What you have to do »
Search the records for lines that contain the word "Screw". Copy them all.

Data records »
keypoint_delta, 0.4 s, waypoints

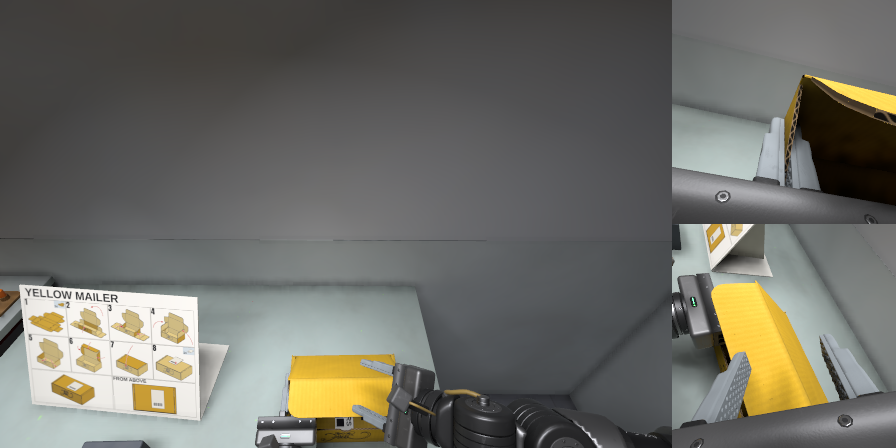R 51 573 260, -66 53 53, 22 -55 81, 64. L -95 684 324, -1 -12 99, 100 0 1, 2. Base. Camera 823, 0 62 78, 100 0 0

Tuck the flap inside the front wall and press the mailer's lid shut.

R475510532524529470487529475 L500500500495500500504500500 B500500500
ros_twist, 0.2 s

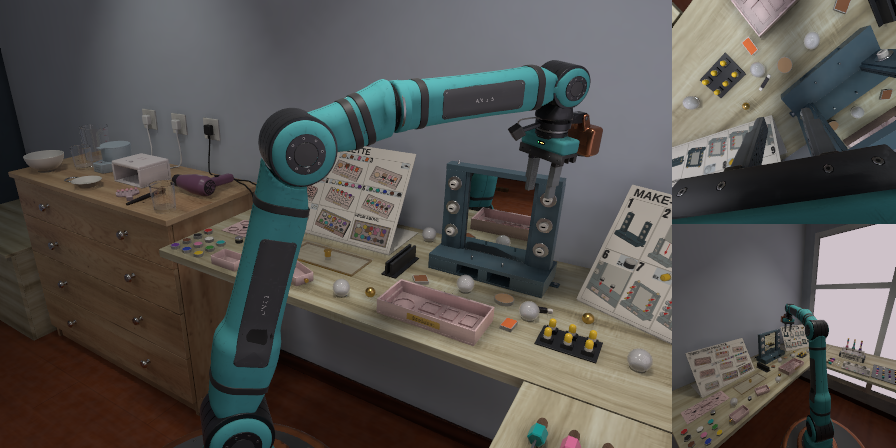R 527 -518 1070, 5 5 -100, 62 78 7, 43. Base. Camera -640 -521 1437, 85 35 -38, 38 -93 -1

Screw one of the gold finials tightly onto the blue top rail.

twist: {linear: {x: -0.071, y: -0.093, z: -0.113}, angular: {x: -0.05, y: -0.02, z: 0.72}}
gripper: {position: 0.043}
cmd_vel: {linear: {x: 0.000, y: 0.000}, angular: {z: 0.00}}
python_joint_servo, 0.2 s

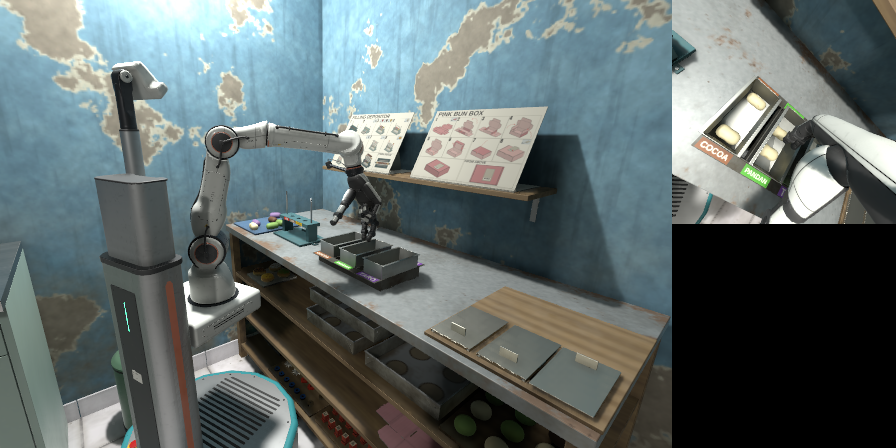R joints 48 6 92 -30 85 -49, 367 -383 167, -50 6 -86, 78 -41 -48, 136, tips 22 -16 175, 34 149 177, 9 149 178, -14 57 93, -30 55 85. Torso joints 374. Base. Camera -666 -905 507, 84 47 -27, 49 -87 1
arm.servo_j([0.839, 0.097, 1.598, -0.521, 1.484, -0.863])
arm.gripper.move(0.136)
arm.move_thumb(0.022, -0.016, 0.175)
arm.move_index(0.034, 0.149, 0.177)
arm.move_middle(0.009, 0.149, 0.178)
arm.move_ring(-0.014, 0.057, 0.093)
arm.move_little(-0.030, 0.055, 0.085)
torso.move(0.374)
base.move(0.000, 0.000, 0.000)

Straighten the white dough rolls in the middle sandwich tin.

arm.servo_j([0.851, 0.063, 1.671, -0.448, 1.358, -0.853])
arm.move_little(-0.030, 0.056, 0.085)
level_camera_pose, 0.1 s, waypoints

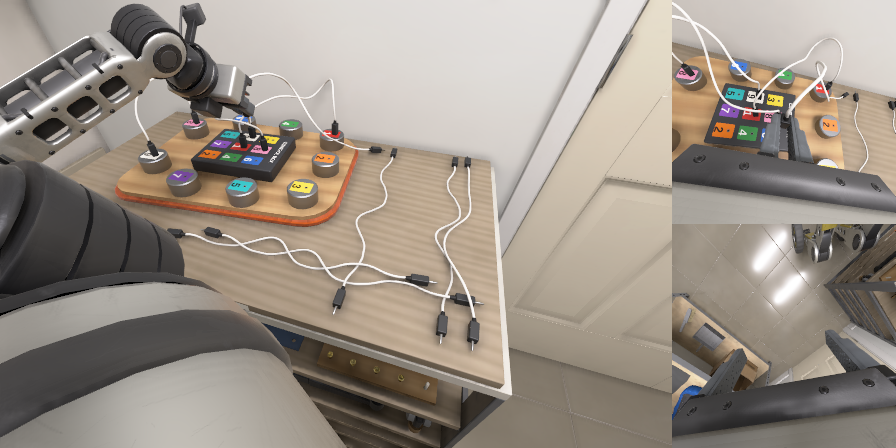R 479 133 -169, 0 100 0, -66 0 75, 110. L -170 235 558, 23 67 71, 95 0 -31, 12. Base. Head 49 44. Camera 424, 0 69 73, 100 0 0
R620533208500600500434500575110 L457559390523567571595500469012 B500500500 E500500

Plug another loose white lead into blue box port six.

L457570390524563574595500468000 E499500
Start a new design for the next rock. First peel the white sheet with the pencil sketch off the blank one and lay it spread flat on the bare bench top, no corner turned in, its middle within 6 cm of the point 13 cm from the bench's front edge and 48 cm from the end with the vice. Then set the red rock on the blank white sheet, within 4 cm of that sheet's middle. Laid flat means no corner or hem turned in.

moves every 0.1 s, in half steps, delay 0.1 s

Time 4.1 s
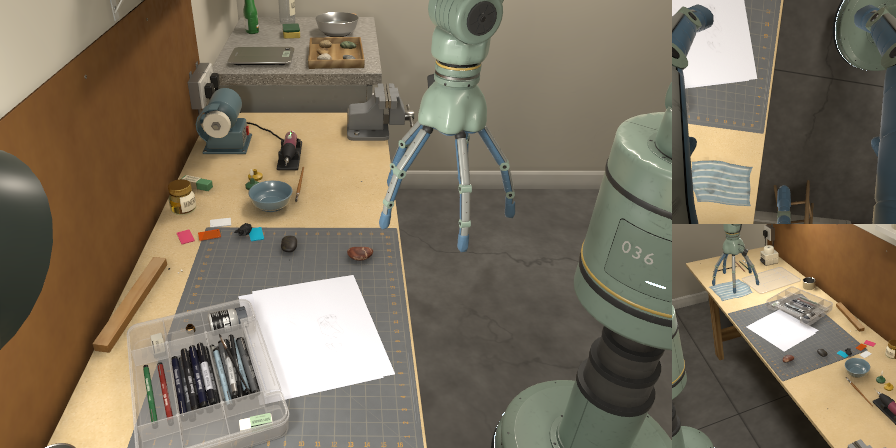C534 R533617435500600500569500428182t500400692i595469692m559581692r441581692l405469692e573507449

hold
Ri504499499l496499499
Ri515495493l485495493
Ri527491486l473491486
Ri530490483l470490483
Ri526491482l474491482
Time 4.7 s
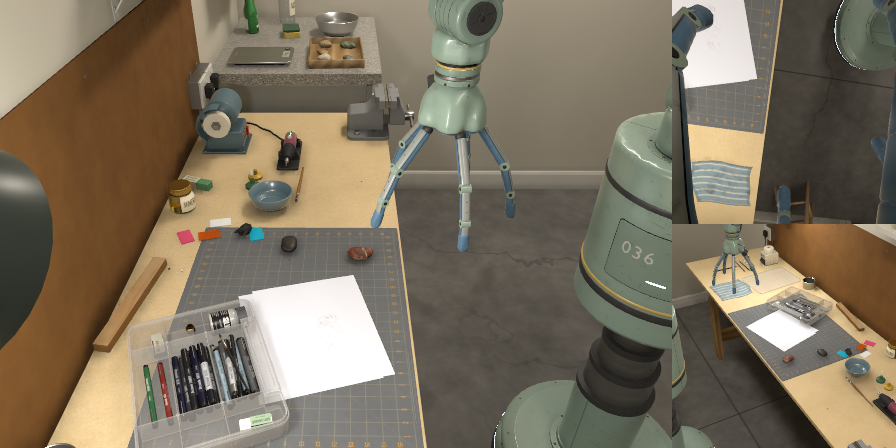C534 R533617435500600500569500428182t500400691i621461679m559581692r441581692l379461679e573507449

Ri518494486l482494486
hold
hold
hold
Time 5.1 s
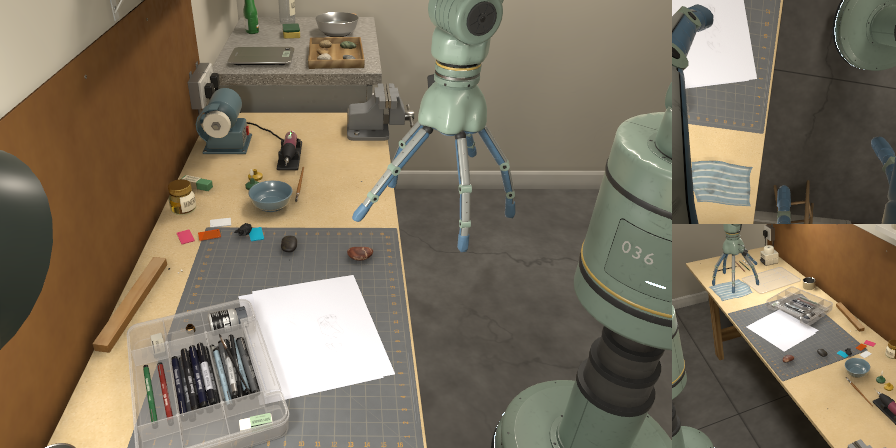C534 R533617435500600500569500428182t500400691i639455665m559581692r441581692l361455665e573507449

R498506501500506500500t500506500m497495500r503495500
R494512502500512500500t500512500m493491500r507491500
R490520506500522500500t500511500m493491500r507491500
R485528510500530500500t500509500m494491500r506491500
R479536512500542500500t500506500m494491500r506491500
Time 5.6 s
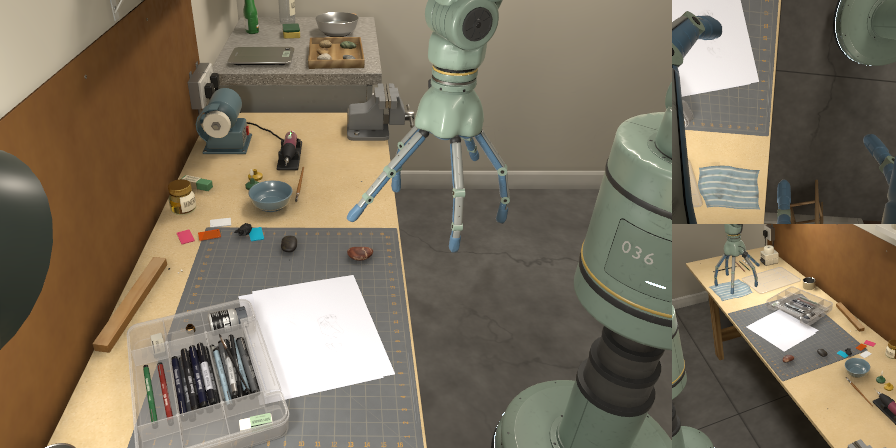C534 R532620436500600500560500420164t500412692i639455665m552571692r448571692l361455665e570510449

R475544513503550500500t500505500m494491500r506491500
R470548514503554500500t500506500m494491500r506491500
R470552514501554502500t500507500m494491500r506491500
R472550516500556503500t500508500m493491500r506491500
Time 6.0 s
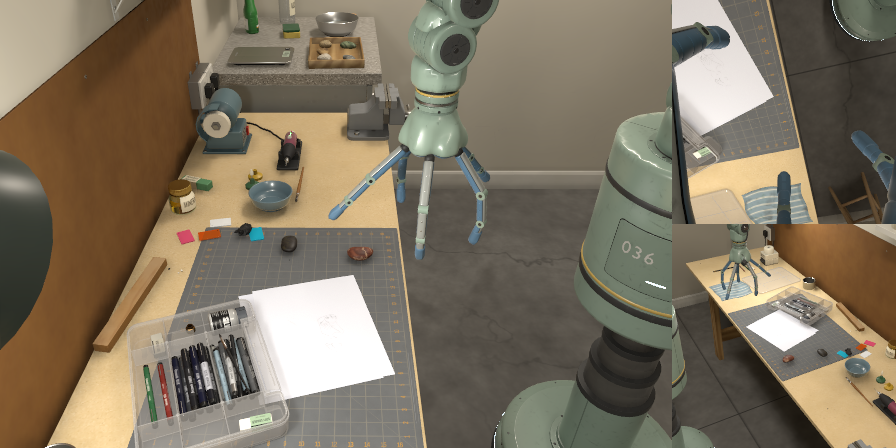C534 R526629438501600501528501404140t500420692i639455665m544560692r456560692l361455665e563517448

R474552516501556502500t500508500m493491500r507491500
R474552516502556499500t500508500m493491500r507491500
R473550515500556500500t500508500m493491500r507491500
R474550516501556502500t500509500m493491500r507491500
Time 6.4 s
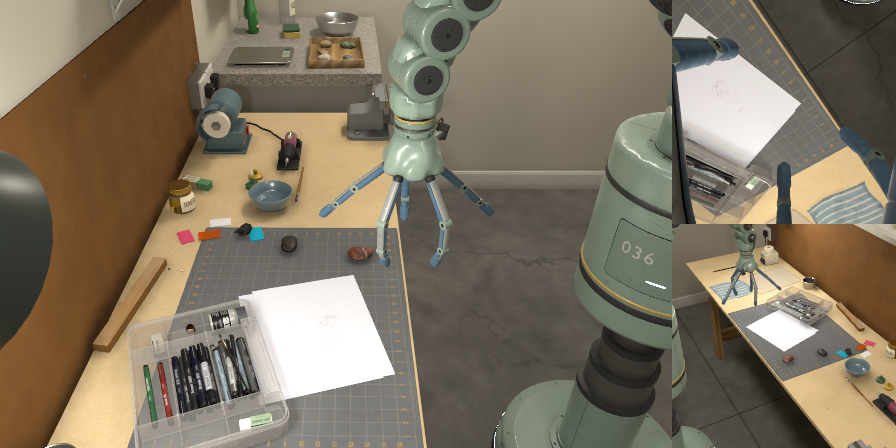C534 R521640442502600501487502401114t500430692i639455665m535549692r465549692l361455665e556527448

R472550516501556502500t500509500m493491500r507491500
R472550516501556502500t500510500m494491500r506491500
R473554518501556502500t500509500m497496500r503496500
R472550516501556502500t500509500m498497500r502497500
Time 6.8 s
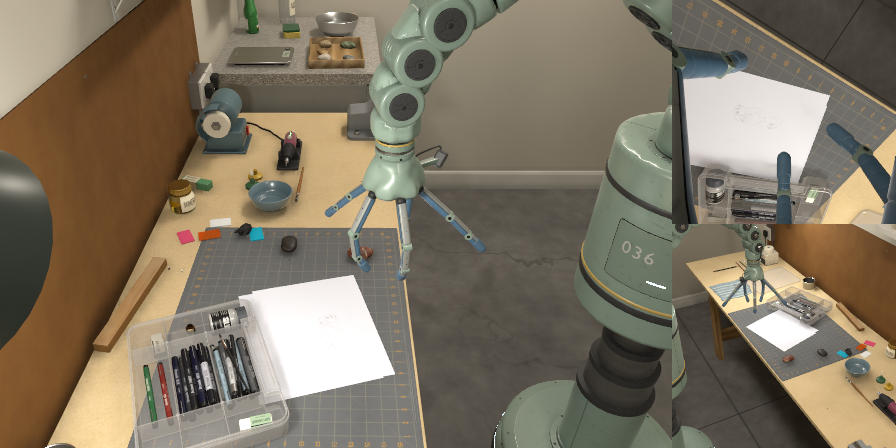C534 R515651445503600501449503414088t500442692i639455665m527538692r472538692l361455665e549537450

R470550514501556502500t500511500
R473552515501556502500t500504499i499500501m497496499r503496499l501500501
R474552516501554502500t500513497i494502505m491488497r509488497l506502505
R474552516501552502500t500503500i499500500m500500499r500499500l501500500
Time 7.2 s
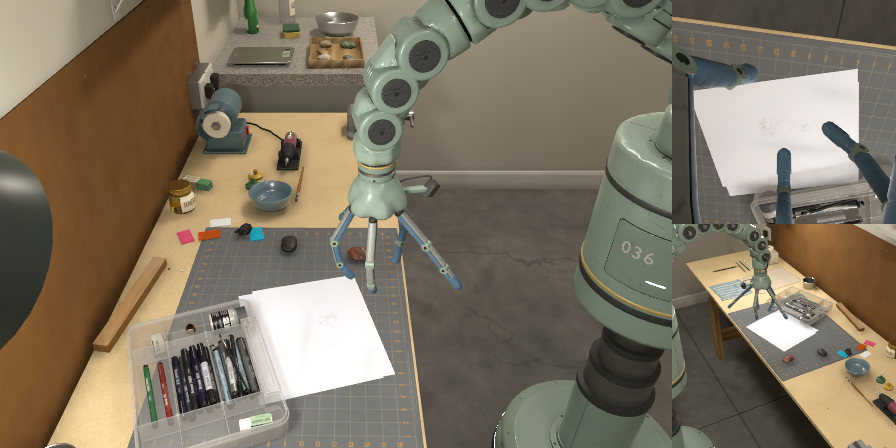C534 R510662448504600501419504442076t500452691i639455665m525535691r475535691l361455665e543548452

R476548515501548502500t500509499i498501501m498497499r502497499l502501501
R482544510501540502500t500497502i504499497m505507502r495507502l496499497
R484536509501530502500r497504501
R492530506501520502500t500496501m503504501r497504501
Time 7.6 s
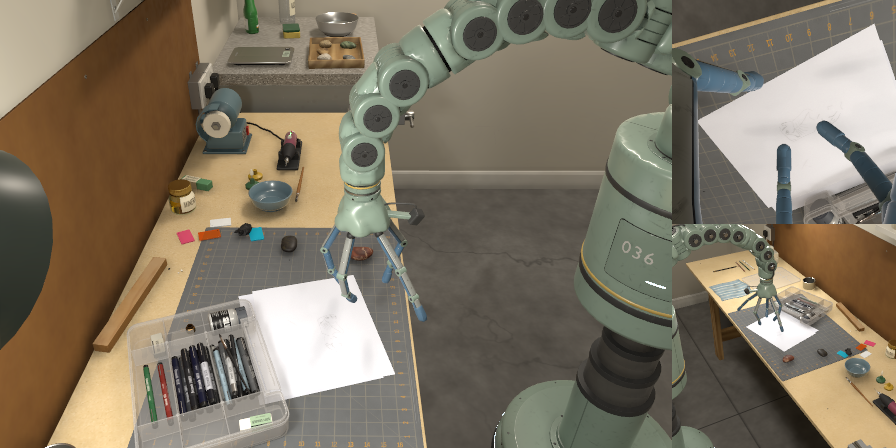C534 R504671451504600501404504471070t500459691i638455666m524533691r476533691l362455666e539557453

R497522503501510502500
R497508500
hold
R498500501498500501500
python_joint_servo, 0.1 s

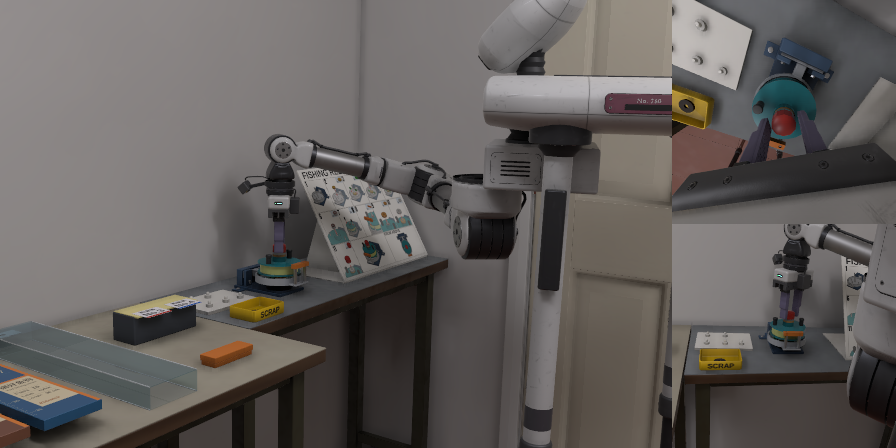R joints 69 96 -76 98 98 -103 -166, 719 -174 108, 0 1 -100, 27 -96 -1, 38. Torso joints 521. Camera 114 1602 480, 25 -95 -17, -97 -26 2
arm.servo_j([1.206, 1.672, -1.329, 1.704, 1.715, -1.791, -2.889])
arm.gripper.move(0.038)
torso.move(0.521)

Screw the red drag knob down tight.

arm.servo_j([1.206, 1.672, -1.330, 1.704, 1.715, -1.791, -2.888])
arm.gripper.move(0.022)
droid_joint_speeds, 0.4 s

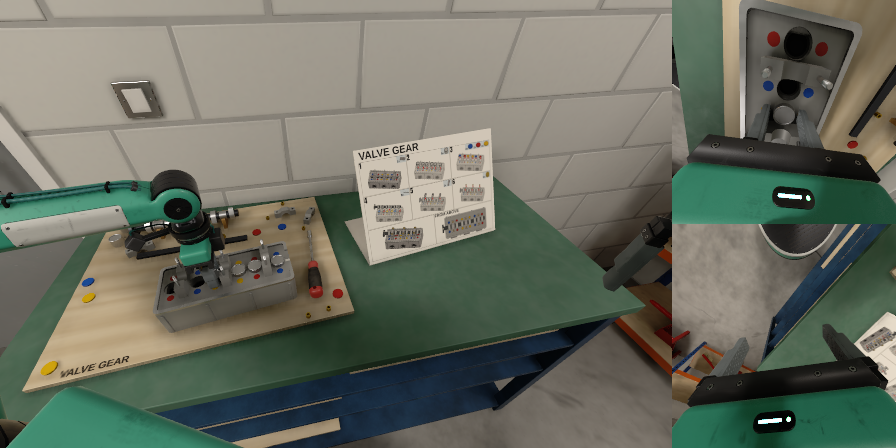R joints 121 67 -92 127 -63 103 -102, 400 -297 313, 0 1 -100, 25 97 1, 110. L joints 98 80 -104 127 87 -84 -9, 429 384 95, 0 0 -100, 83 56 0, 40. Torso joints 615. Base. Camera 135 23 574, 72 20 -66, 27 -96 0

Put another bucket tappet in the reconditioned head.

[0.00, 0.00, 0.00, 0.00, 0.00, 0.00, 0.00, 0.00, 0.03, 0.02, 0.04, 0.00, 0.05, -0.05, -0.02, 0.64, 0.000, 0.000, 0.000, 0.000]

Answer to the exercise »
Screw one of the gold finials tightly onto the blue top rail.
Screw the red drag knob down tight.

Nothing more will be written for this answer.